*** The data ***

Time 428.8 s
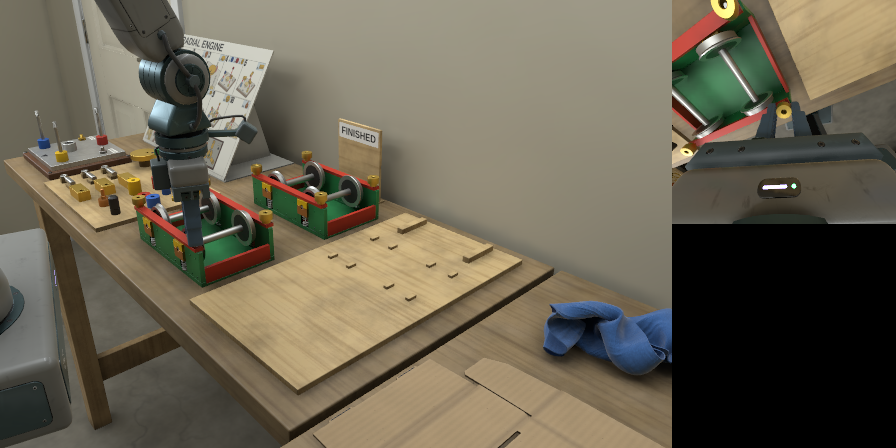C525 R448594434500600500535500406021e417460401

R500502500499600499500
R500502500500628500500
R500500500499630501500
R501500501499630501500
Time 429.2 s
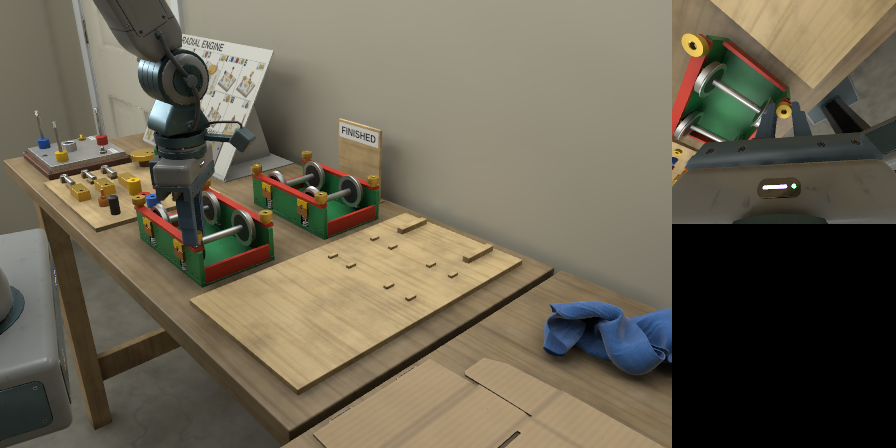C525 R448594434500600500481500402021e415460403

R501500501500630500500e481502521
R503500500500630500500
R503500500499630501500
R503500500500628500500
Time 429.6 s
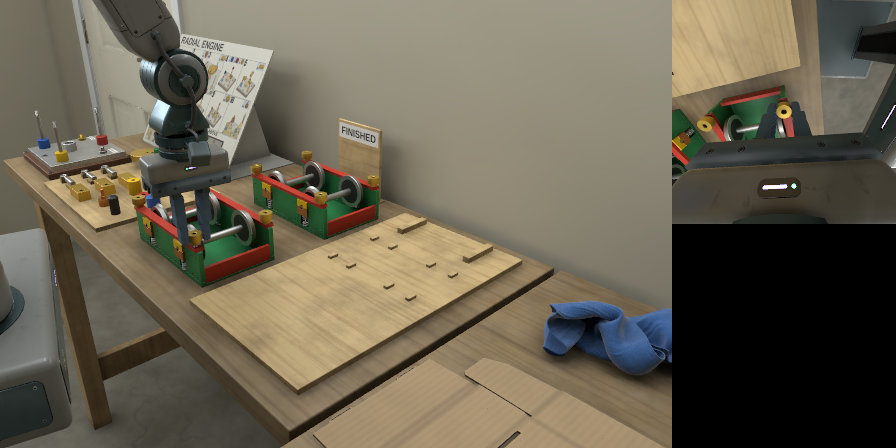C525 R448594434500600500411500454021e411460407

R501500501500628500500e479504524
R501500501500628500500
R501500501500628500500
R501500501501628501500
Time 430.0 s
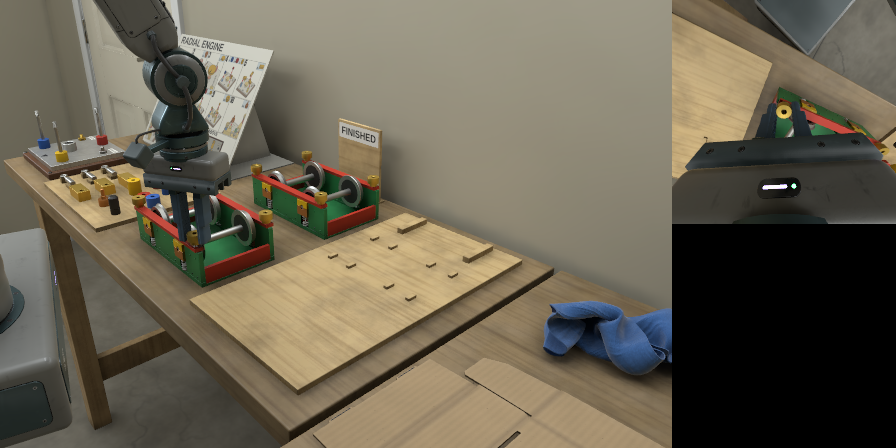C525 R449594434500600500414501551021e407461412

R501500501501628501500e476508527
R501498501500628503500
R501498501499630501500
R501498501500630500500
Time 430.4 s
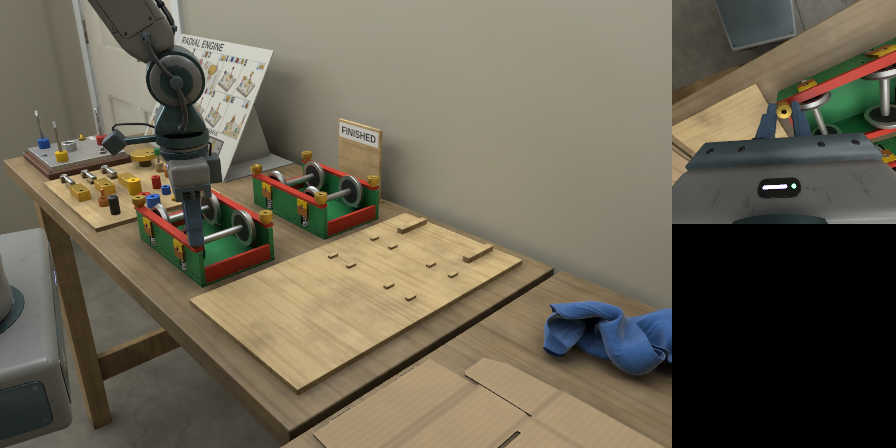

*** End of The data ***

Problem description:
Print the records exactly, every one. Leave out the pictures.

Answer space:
Time 428.8 s
C525 R448594434500600500535500406021e417460401

R500502500499600499500
R500502500500628500500
R500500500499630501500
R501500501499630501500
Time 429.2 s
C525 R448594434500600500481500402021e415460403

R501500501500630500500e481502521
R503500500500630500500
R503500500499630501500
R503500500500628500500
Time 429.6 s
C525 R448594434500600500411500454021e411460407

R501500501500628500500e479504524
R501500501500628500500
R501500501500628500500
R501500501501628501500
Time 430.0 s
C525 R449594434500600500414501551021e407461412

R501500501501628501500e476508527
R501498501500628503500
R501498501499630501500
R501498501500630500500
Time 430.4 s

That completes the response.